Mais ce qui mit tout le monde de bonne humeur fut le menuet. À peine en eut-on joué quelques mesures, que j’entendis partir de toutes parts les éclats de rire. Chacun me félicitait sur mon joli goût de chant; on m’assurait que ce menuet ferait parler de moi, et que je méritais d’être chanté partout. Je n’ai pas besoin de dépeindre mon angoisse ni d’avouer que je la méritais bien.

Le lendemain, l’un de mes symphonistes, appelé Lutold, vint me voir, et fut assez bon homme pour ne pas me féliciter sur mon succès. Le profond sentiment de ma sottise, la honte, le regret, le désespoir de l’état où j’étais réduit, l’impossibilité de tenir mon cœur fermé dans ses grandes peines, me firent ouvrir à lui; je lâchai la bonde à mes larmes; et, au lieu de me contenter de lui avouer mon ignorance, je lui dis tout, en lui demandant le secret, qu’il me promit, et qu’il me garda comme on peut le croire. Dès le même soir tout Lausanne sut qui j’étais; et, ce qui est remarquable, personne ne m’en fit semblant, pas même le bon Perrotet, qui pour tout cela ne se rebuta pas de me loger et de me nourrir.

Je vivais, mais bien tristement. Les suites d’un pareil début ne firent pas pour moi de Lausanne un séjour fort agréable. Les écoliers ne se présentaient pas en foule; pas une seule écolière, et personne de la ville. J’eus en tout deux ou trois gros Teutsches, aussi stupides que j’étais ignorant, qui m’ennuyaient à mourir, et qui, dans mes mains, ne devinrent pas de grands croque-notes. Je fus appelé dans une seule maison, où un petit serpent de fille se donna le plaisir de me montrer beaucoup de musique, dont je ne pus pas lire une note, et qu’elle eut la malice de chanter ensuite devant M. le maître, pour lui montrer comment cela s’exécutait. J’étais si peu en état de lire un air de première vue, que, dans le brillant concert dont j’ai parlé, il ne me fut pas possible de suivre un moment l’exécution pour savoir si l’on jouait bien ce que j’avais sous les yeux et que j’avais composé moi-même.

Au milieu de tant d’humiliations j’avais des consolations très douces dans les nouvelles que je recevais de temps en temps des deux charmantes amies. J’ai toujours trouvé dans le sexe une grande vertu consolatrice, et rien n’adoucit plus mes afflictions dans mes disgrâces que de sentir qu’une personne aimable y prend intérêt. Cette correspondance cessa pourtant bientôt après, et ne fut jamais renouée; mais ce fut ma faute. En changeant de lieu je négligeai de leur donner mon adresse, et, forcé par la nécessité de songer continuellement à moi-même, je les oubliai bientôt entièrement.

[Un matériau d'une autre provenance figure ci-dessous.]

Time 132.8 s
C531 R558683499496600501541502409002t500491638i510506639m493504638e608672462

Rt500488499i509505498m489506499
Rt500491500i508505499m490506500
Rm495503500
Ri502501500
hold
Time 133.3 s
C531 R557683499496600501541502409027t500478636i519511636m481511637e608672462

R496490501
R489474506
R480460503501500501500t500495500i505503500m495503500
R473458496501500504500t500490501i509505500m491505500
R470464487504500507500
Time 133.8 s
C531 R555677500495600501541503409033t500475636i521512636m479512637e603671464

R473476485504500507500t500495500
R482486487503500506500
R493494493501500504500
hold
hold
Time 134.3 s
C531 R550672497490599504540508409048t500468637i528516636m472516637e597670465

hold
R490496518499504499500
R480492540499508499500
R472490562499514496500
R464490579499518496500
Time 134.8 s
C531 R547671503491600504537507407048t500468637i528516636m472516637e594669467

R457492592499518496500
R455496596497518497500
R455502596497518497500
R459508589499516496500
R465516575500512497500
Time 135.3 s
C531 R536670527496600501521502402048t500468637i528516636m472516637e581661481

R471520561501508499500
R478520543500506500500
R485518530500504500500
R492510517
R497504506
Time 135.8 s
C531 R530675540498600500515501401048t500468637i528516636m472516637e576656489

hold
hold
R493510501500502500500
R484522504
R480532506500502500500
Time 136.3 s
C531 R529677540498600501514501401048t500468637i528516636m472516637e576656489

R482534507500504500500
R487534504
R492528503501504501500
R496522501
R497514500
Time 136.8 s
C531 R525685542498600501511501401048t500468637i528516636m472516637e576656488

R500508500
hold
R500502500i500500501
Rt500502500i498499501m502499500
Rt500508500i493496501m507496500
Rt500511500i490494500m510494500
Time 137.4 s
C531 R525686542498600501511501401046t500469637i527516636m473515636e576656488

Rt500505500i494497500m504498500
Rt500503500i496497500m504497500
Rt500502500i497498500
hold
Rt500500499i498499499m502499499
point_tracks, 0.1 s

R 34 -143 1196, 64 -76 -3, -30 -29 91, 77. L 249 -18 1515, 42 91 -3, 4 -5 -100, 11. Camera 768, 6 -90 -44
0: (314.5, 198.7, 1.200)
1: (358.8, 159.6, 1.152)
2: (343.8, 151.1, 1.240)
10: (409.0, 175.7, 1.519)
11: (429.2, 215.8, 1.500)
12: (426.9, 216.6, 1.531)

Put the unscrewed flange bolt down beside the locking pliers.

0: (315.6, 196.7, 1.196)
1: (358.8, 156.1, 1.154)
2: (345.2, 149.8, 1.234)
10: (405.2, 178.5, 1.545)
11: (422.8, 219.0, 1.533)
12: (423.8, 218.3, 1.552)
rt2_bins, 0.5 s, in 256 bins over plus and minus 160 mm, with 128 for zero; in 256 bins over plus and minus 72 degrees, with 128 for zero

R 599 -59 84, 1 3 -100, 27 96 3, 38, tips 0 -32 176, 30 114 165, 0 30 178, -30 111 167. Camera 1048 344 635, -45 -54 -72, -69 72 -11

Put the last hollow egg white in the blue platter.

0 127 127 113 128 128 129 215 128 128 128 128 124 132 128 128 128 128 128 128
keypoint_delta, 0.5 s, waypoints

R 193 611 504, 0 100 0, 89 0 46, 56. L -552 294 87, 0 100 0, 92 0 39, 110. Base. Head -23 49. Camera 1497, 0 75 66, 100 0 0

Il y a longtemps que je n’ai parlé de ma pauvre Maman: mais si l’on croit que je l’oubliais aussi, l’on se trompe fort. Je ne cessais de penser à elle, et de désirer de la retrouver, non seulement pour le besoin de ma subsistance, mais bien plus pour le besoin de mon cœur. Mon attachement pour elle, quelque vif, quelque tendre qu’il fût, ne m’empêchait pas d’en aimer d’autres; mais ce n’était pas de la même façon. Toutes devaient également ma tendresse à leurs charmes; mais elle tenait uniquement à ceux des autres, et ne leur eût pas survécu; au lieu que Maman pouvait devenir vieille et laide sans que je l’aimasse moins tendrement. Mon cœur avait pleinement transmis à sa personne l’hommage qu’il fit d’abord à sa beauté; et, quelque changement qu’elle éprouvât, pourvu que ce fût toujours elle, mes sentiments ne pouvaient changer. Je sais bien que je lui devais de la reconnaissance; mais en vérité je n’y songeais pas. Quoi qu’elle eût fait ou n’eût pas fait pour moi, c’eût été toujours la même chose. Je ne l’aimais ni par devoir, ni par intérêt, ni par convenance: je l’aimais parce que j’étais né pour l’aimer. Quand je devenais amoureux de quelque autre, cela faisait distraction, je l’avoue, et je pensais moins souvent à elle; mais j’y pensais avec le même plaisir, et jamais, amoureux ou non, je ne me suis occupé d’elle sans sentir qu’il ne pouvait y avoir pour moi de vrai bonheur dans la vie tant que j’en serais séparé.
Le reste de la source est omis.